In case you’re wondering, he doesn’t confirm what exactly that is. Early on he mentions that his list is composed of games he’s paid attention to in development. If the 9 casuals are the basis for this big secret, I’d have to ask “why bother?” Is secrecy such a huge deal in the iPhone market when every good game will inevitably see a swath of imitators anyways? These aren’t 100 million dollar projects we’re talking about here.

I also took a bit of umbridge to his characterization of Minecraft and its players. Not only does he feel “it isn’t any bloody good,” – but fun (???) – but that the players who stick with it “only like it because they’re snobbishly downloading texture packs and showing how clever and cool they are.” Worse than that, he claims that the people who’ve bought it only do so because “it justifies a version of gaming that you feel should be dominant. But, actually it’s not. Everyone’s buying Angry Birds.”

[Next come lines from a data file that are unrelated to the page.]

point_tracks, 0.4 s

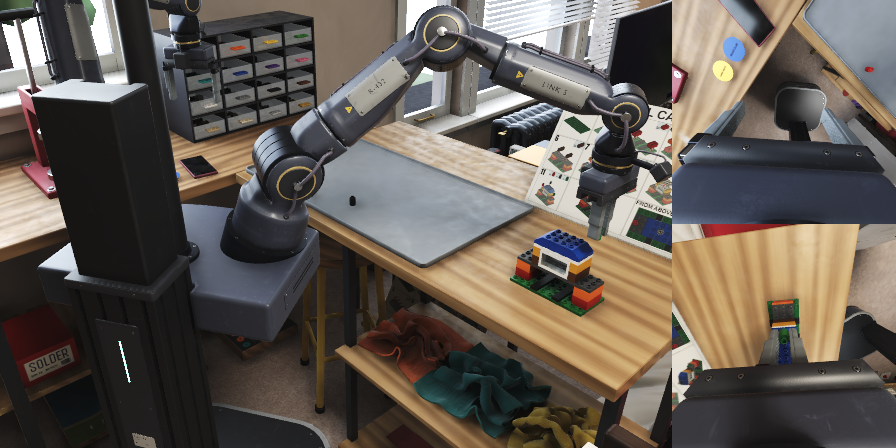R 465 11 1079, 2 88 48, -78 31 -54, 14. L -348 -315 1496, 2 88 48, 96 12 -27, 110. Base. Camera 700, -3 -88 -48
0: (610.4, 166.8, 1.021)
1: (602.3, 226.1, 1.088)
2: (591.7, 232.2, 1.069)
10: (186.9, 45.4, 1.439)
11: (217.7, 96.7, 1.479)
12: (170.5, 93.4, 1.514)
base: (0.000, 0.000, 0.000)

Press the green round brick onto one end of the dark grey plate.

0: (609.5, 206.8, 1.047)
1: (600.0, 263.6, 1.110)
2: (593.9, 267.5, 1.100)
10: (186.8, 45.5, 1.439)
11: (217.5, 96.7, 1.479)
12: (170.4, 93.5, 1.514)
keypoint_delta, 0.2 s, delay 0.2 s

In his defense, he gives Notch a lot of credit for how virally he’s marketed the game. Still, as someone who enjoys the game – on a far deeper level than any “casual” game I’ve played – I don’t particularly like being characterized as a thoughtless, money-throwing zombie. Considering that Minecraft had such uptake in the MMO community, this kind of carefree banter is tantamount to pouring gasoline on an already rickety bridge. I guess it’s a good thing he’s in the iPhone scene now so the WAR team won’t have another fire to put out.

Anyways, I think you should give the show a listen. As much as I’ve found myself questioning Paul in this show, he definitely portrays himself as a very intelligent and experienced man of the industry. Plus, he pretty much seems like a nice guy behind all the antics. Head on over and give it a listen, see if this new, momentarily humble, Paul is still to your liking. Either way, I wish him the best of luck with this new project. Good games – on any platform – is a win for us all.